I asked: When things don’t work out the way we desire, when our life is upended and change is forced upon us, where do we turn? Hopefully to a sense of home within, to that soul-place that is immovable and strong and waiting for us.

Patti’s writing reminds me of my friend Julie Cantrell’s books. Both women dive deeply into the psyches of their characters—often sharing insights into the damage done by abuse, abandonment, bad choices, and bad luck, but also the importance of relationships in healing that damage. I also see similarities of style with some of the works of another friend, Nicole Seitz, whom I also met back at the Girlfriend Weekend in 2010 and visited this past May when I was in Charleston. (Nicole’s latest book, The Cage Maker, is on my to-read stack now!) I’m excited that all three of these wonderful southern authors have contributed essays to the anthology I’m editing, Southern Writers on Writing (University Press of Mississippi) coming in 2018. And I can’t wait to be with all of them in January at the 2018 Pulpwood Queens Girlfriend Weekend, where I’ll be on panels for my novel Cherry Bomb and the anthology A Second Blooming: Becoming the Women We Are Meant to Be. I’m honored to hang out around the edges of the circle of great writers that they are!

I’m not in a book club, but I enjoyed the “questions for discussion” at the end of Patti’s book.
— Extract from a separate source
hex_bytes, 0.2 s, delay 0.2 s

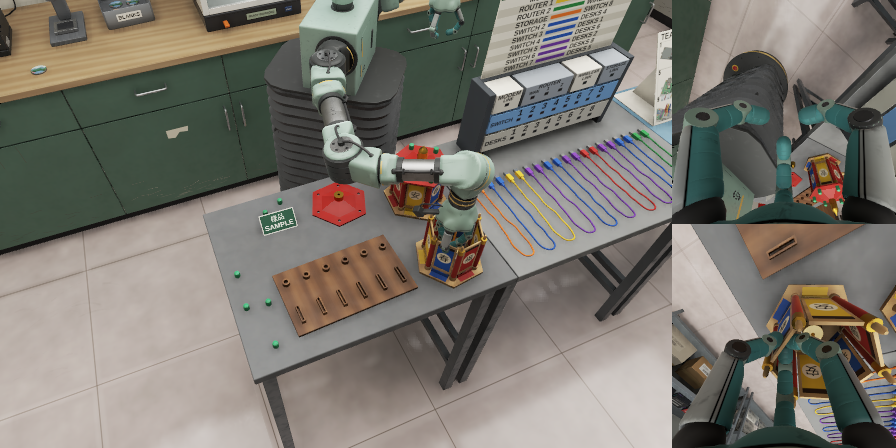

Question Number 11 was especially thought-provoking for me:

Home. All of these characters are trying to identify and find “home.” Is this a place? A house? A group of people? A feeling? A town?

I think I’ve been looking for this my whole life. Probably because my family of origin was very dysfunctional, and so I looked for that feeling of comfort elsewhere. I think it can be a place, or a group of people—what Patti calls a “tribe”—or maybe a feeling. I looked for it but never found it in high school. I looked for it again in my sorority at Ole Miss in 1969, but I left college after one year for an early marriage. Then I looked for it with a group of people who started a church in our apartment when we were newlyweds, and I found it for awhile, but with it came more dysfunction, as is often true in these cult-like groups. I looked for it in my marriage, and now after 47 years, I’m finding my “tribe of two” is growing stronger. I looked for it in cities and towns, and have envied what looks like such a strong presence of community in places like Seaside, Florida and Fairhope, Alabama. My little neighborhood on the Mississippi River in downtown Memphis—“Harbor Town”—has come closer to feeling like home than anywhere I’ve ever lived, and for that I’m thankful. I’ve looked for it in friendships and writing groups and churches, and some of it is there in each of these places. But I think I’m finding “home” in my own writing, and most of all within myself as I grow older and become more comfortable in my own skin. In that sense, Patti, maybe “home” really is a feeling.